Саймон не ответил. Песня луны и нежное касание оперенного крыла ночи его убаюкали, и он заснул.

Глава 19Кровь святого Ходерунда

Саймону казалось, что всякий раз, когда он открывал рот, чтобы что-то сказать или просто сделать вдох, в него мгновенно набивались листья. И не важно, как старательно он отворачивал голову или наклонялся, ему не удавалось спастись от веток, которые цеплялись за его лицо, точно жадные детские руки.

– Бинабик! – жалобно взвыл он. – Почему мы не можем вернуться на дорогу? Я скоро превращусь в мелкие кусочки Саймона!

– Ты слишком много жалуешься. Скоро мы повернем в сторону дороги.

Саймона безумно раздражало то, как маленький тролль ловко пробирался между нависавшими над ними ветками. Хорошо ему говорить: «Перестань жаловаться!» Лес становился гуще, а Бинабик, будто угорь, скользил между деревьями, цепляясь за кустарник, в то время как Саймон с жутким шумом тащился сзади. Даже Кантака легко бежала рядом, оставляя за собой зеленую рябь. Саймону казалось, что к нему липнет половина Альдхорта, швырявшего в него сломанные ветки и острые колючки.

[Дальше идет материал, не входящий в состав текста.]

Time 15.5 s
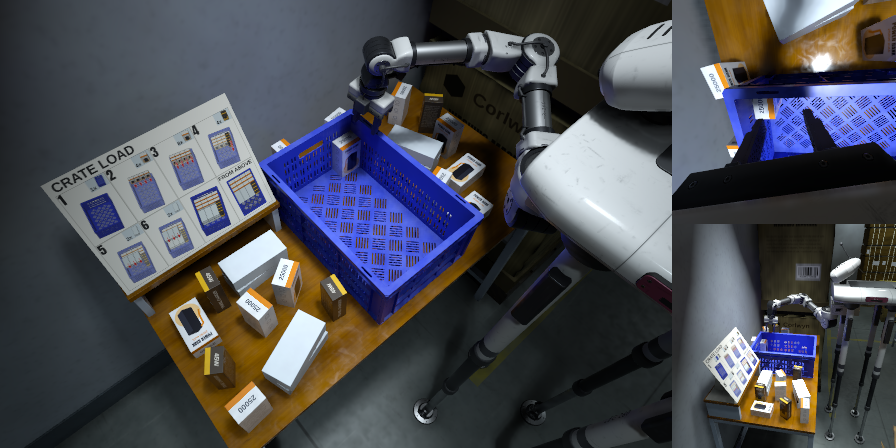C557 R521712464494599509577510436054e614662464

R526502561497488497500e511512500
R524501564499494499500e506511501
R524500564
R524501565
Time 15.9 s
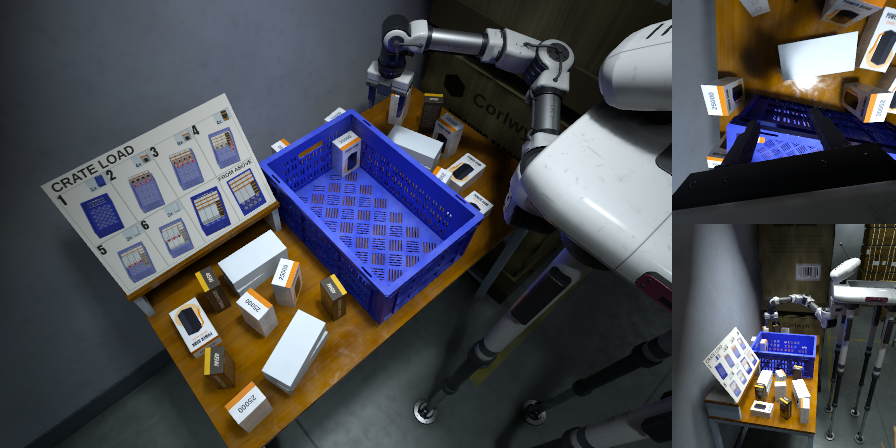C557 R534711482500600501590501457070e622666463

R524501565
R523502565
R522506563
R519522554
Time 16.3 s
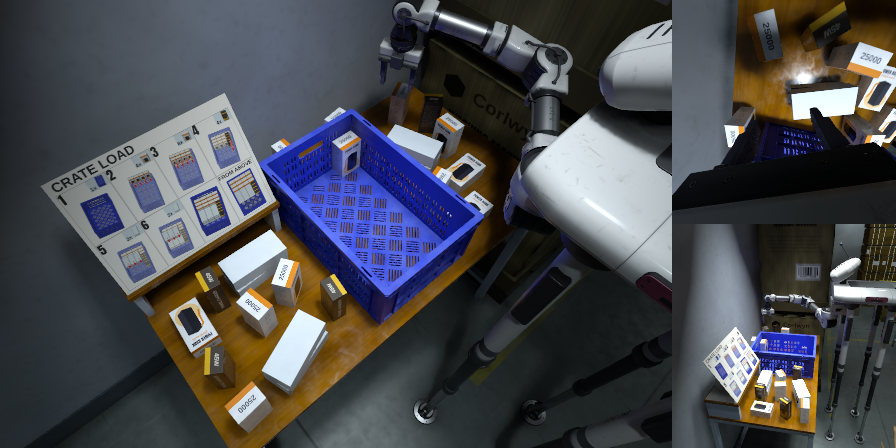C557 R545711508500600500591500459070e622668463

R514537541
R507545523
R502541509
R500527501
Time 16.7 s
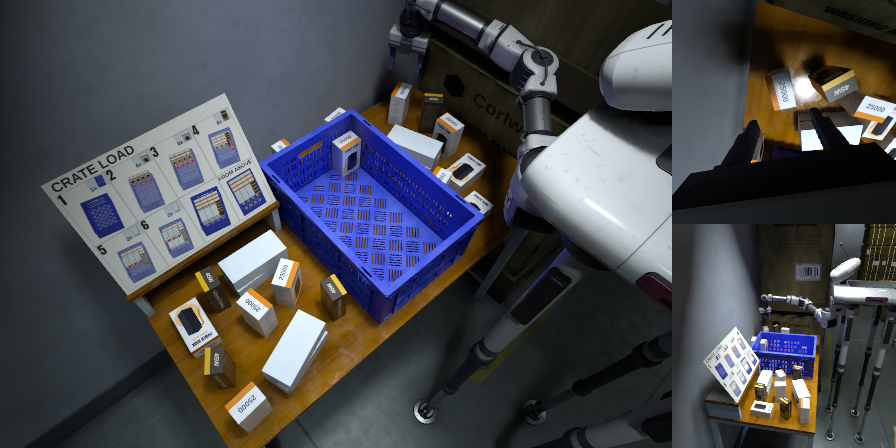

– Почему мы это делаем? Наверняка, если бы мы шли по дороге вдоль границы леса, получилось бы не дольше, чем сейчас, когда мне дюйм за дюймом приходится продираться сквозь кусты и ветки.

Бинабик свистнул, подзывая волчицу, которая на мгновение скрылась из вида, она почти сразу появилась, и тролль подождал, когда Саймон его догонит.

– Ты совершенно прав, Саймон, – сказал он, когда юноша наконец, едва переставляя ноги, к нему подошел. – Более длинная дорога может занять столько же времени, но… – Он назидательно поднял вверх короткий палец, – имеются другие соображения.

Саймон знал, что должен задать вопрос, но не стал этого делать – тяжело дыша, он стоял рядом с маленьким троллем и изучал свои свежие царапины. Бинабик понял, что Саймон не заглотил наживку, и улыбнулся.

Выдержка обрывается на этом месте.